Cabbage seeds will definitely germinate in the cold soil of early spring – but don’t seed cabbage after the threat of frost has passed, as they’ll get a late start and summer heat my damage the plant, slow its growth, or make the plant bolt (start producing seeds). However, frost won’t damage a maturing plant, which is why cabbage is perfect for the fall vegetable garden. To harvest in the fall, sow cabbage seeds directly in your garden 8 weeks before your first frost. Seeds should be sown at a depth of 1/4″ and 3 seeds set every 15-18″. Thin cabbage seedlings after they grow their second set of leaves or later, leaving one plant every 18″. Cabbage will benefit from a 2″ organic mulch around the plants to suppress weeds.
Depending on the variety, cabbage takes 60-100 days to mature, so read the info on the seed packet and time your planting appropriately.

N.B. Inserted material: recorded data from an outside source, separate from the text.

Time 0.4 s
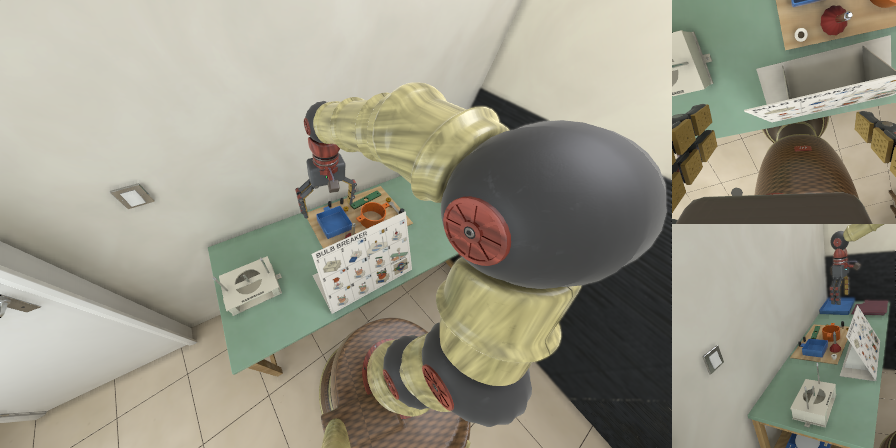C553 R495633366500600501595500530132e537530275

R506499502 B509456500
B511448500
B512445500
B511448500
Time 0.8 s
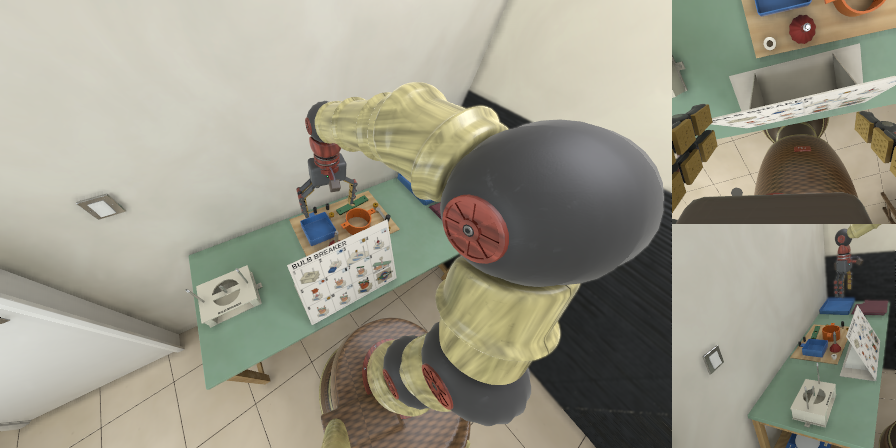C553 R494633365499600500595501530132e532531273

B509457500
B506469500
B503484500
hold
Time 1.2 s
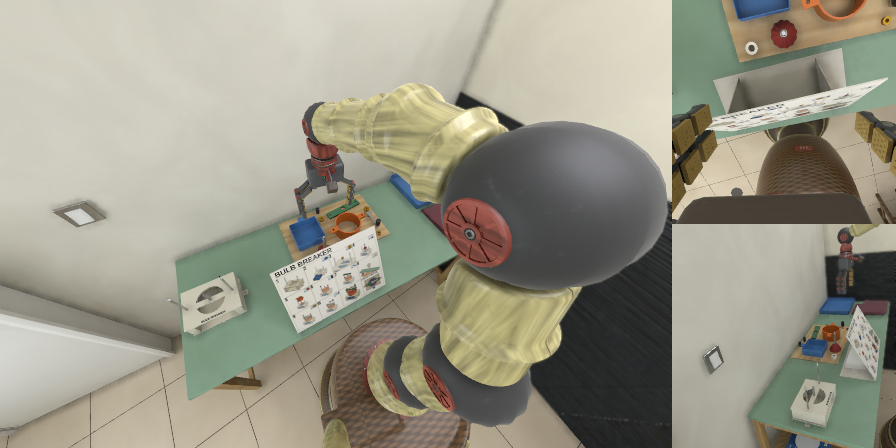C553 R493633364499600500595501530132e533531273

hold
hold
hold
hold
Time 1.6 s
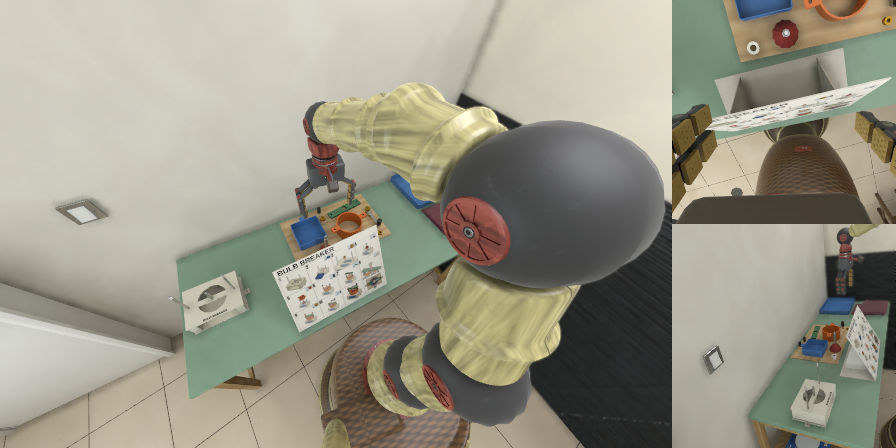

Tip: Cabbage plants do best when planted near herbs like dill and rosemary. These herbs harbor beneficial insects which prey on the insects that damage cabbage.
Soil prep for cabbage
Cabbage prefers a fertile soil that drains well and is high in organic matter, so work a significant amount of compost into your soil before planting. A neutral soil pH of 7 is fine, but cabbage will do best in a soil pH of 6.5 – 6.8.
Cabbage needs plenty of water
Cabbage roots are very shallow and they quickly dry out., which causes stress for the plant and reduced head size. The goal of watering cabbage is to maintain even soil moisture to provide a steady supply of water. In the absence of rainfall, add 1-2″ of water per week. Consistent watering is key, as uneven moisture can result in mature heads that split open. A 2″ organic mulch around the plants can help retain soil moisture.
When to harvest cabbage
Harvest cabbage when the heads reach full size and are firm. To harvest, simply cut the head from the stem at the soil line. Keep the wrapper leaves intact for protection.
Cabbage heads should be harvested when they reach a usable size and are firm and compact. Cut the head from the stem leaving 2-3 wrapper leaves for protection. If cabbages are left in the garden too long after maturing, they are subject to head splitting. You can slow this and keep the cabbage in your garden a little longer by twisting the heads a little or slicing the roots.
Tip: On some varieties, if you harvest the head and leave some of the outer leaves and stem planted, smaller heads may grow from the stem for a second harvest.
Cold storage for cabbage is a little tricky, as it requires a temperature of 32-40 degrees and 95% humidity. This perfectly describes a root cellar. As 99% of us don’t have access to this ancient convenience, we’re stuck with modern refrigeration. However, refrigerators are very low in humidity and average around 40-42 degrees. Therefore, you can store cabbage fresh for about 30 days in teh fridge, freeze it for use in soups and stews later, can cabbage, or ferment it. For the best flavor, eat soon after picking. Avoid storing cabbage with apples, pears, or other ethylene producing fruits as bitter flavors will develop.